The most comprehensive book on this subject is the 1600-page book Reclaiming History: The Assassination of President John F. Kennedy by Vincent Bugliosi, published in 2007. Bugliosi clearly establishes that Oswald acted alone.

From an early age, Oswald was a bitter, angry loner, ill-suited to working with, much less taking orders, from others. At age 13, he told his school psychiatrist “I dislike everybody.” He quit or was fired from every job he ever held, except a factory job he had in the Soviet Union.

Oswald had extreme political views. He defected to the USSR in 1959, requesting Soviet citizenship “because I am a Communist,” complaining that he “lived in a decadent capitalist society, where the workers are slaves.” He tried to commit suicide when the Soviets denied his request.

Oswald was quickly disillusioned by Soviet communism and returned to the United States in 1962, but still idealized Cuban communism. He was not the type of person likely to want to work for the CIA, KGB, or the Mafia, or whom any of these organizations would want to entrust with the most sensitive mission imaginable.

The KGB observed Oswald closely while he was in the USSR and concluded that he was a “mediocre, uninteresting, useless man,” in the words of Vladimir Semichastny, who headed the KGB when Oswald lived in the USSR. Semichastny added, “I had always respected the CIA and FBI, and we knew their work and what they were capable of. It was clear that Oswald was not an agent, couldn’t be an agent, for the CIA or FBI,” noting that “Oswald’s actions in Minsk [where he lived in the USSR] were not those of a foreign agent. His primary interest was in attending dances.”

Bugliosi quotes one of Oswald’s friends when he lived in Fort Worth, Texas, George de Mohrenschildt, who wrote:

I never would believe that any government would be stupid enough to trust Lee with anything important … an unstable individual, mixed-up individual, uneducated individual, without background. What government would give him any confidential work? No government would.
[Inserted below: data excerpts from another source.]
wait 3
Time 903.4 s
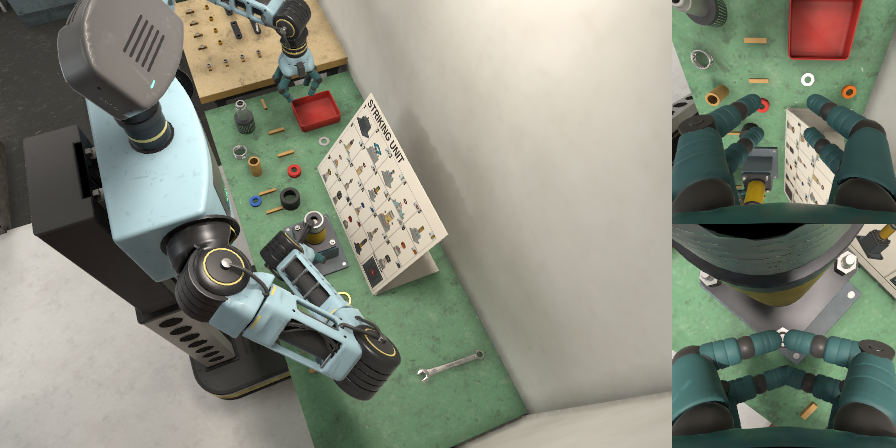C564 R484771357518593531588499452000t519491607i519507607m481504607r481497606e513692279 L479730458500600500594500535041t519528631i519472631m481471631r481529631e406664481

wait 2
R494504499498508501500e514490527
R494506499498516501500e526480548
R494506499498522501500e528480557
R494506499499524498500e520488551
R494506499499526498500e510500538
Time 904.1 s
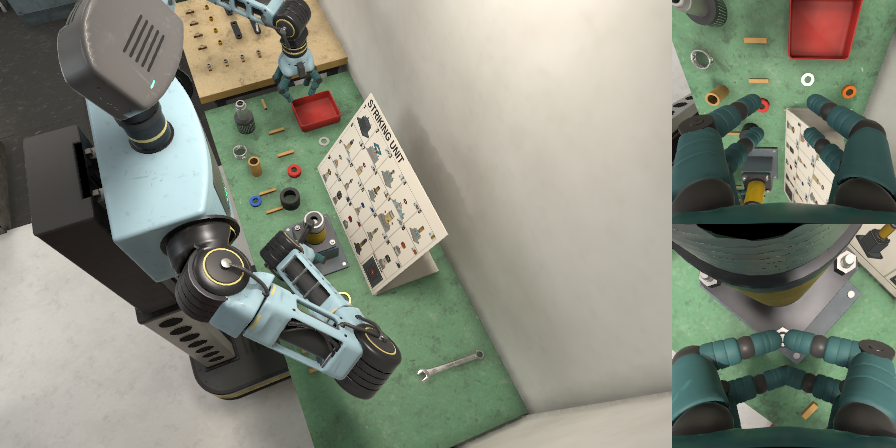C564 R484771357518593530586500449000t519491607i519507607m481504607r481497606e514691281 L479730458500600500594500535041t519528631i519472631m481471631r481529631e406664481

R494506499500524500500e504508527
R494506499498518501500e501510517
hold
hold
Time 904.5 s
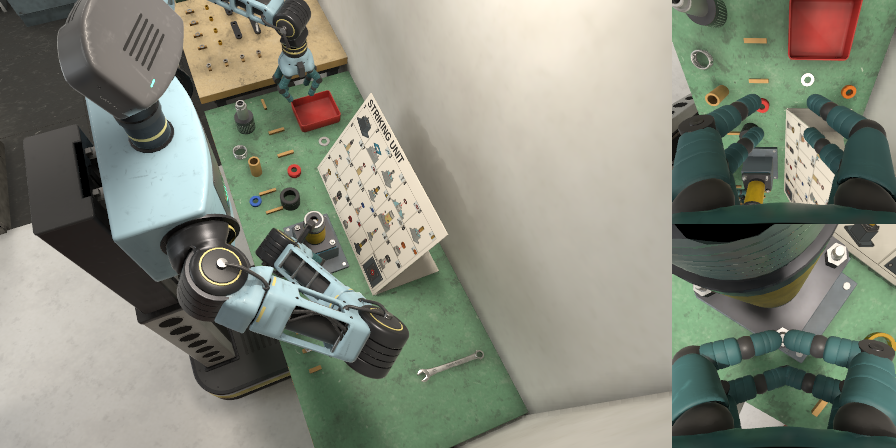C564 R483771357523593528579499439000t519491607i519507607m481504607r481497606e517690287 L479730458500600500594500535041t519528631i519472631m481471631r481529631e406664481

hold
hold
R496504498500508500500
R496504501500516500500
In April 1963, Oswald attempted to kill retired General Edwin Walker, a fierce anti-Communist. This was an act characteristic of an unstable individual, not that of a government agent. In August 1963, he planned to hijack a plane to Cuba — not a likely activity for a secret U.S. or Soviet government agent or a Mafia hit man. In September 1963, he travelled to Mexico City, visiting both the Cuban and Soviet embassies in an unsuccessful attempt to travel to Cuba, where he apparently hoped to defect — again, not the act of someone secretly working for the United States, USSR, or the Mafia.

Bugliosi also points out that Oswald had no help from any co-conspirators when fleeing after killing President Kennedy. He took a bus and then a cab back to his room in Dallas, and then hid in a movie theater.

Oswald only had a total of $183.87 when he killed President Kennedy. He lived in a tiny (1.5 meters by four meters) room, which he rented for eight dollars per week. Nobody had paid him a lot of money to be an assassin.

Oswald was obsessed with making his mark in history. He told his wife that someday he would be “prime minister” of the United States – a job that has never existed. He was a fool but, tragically, made it into the history books, entirely on his own.